Italian engineers Hieronimo Ferrero and Giovanni Batista assessed the city’s fortifications. Their assessment from 1603 was used as a blueprint for the extension and modernisation efforts in the years that followed. Among others, they recommended that a lock be built for the purpose of flooding the area to deny enemies access.
The Factor of the Duke of Tuscany, Pietro Neri of Lucca, who arrived in the city in 1606, received Gdansk citizenship in 1613, after his king vouched for him. With his two wives (both born in Gdansk), he had four beautiful daughters, who all married residents of Gdansk – the first married the preacher at the Saint Catherine Church, Jan Mochinger, and the fourth married Jerzy Strakowski, a builder of fortifications.
In the Old Town City Hall, there is a fireplace from 1642 – according to the inscription, it is the work of Lorenzo Falsetti. Another Gdansk-Italian, Francesco Brunatti, funded the baptism chapel in the St Nicholas Church in 1732. In 1804, his grandson, Franciszek Chrystian Brunatti, established the Midwife Education Institution, of which he became the headmaster in 1816. He also created a fund aimed at supporting poor children born in the school.

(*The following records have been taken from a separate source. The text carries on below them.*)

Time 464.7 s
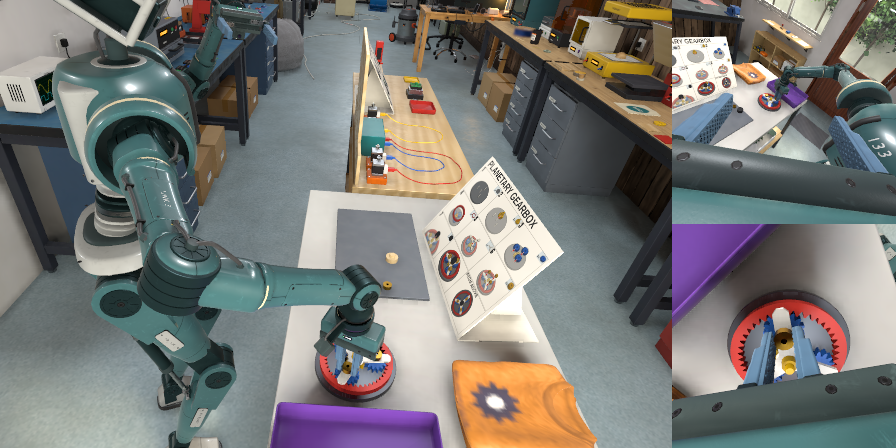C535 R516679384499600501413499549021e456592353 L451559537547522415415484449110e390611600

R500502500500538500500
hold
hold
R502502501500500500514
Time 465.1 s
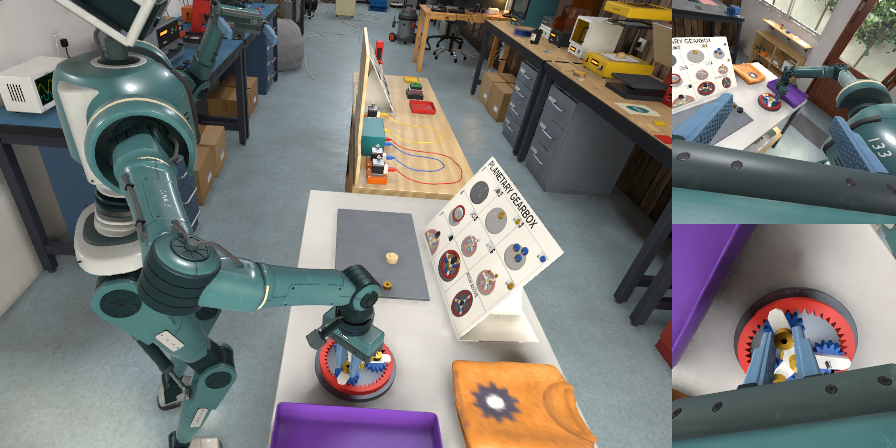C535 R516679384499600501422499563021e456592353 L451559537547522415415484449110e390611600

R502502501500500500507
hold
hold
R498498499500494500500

In 1654, King John Casimir assumed control over the hitherto independent Gdansk post office. The first Royal Postmaster in Gdansk was Francesco de Gratta, an ennobled Genovan.
Two High Commissars of the League of Nations in the Free City of Danzig were Italians: Bernardo Attolico (1920-1921) and the Count of Sicily, Manfredi Gravina (1929-1932). The latter, who died in Gdansk, was buried at the cemetery neighbouring the church in Saint Adalbert. His family eventually took his body back to Palermo. The headstone has survived to the present.